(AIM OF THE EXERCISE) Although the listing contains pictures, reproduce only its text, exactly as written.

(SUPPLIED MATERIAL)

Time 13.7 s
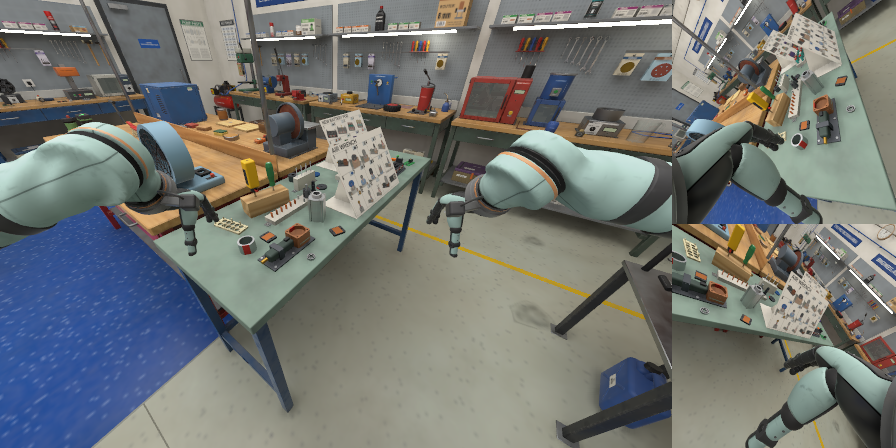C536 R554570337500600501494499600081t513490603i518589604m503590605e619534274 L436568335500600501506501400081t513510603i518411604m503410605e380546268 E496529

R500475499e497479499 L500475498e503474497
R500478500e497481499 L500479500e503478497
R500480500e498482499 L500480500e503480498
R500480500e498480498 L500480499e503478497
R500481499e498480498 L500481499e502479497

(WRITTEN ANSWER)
Time 13.7 s
C536 R554570337500600501494499600081t513490603i518589604m503590605e619534274 L436568335500600501506501400081t513510603i518411604m503410605e380546268 E496529

R500475499e497479499 L500475498e503474497
R500478500e497481499 L500479500e503478497
R500480500e498482499 L500480500e503480498
R500480500e498480498 L500480499e503478497
R500481499e498480498 L500481499e502479497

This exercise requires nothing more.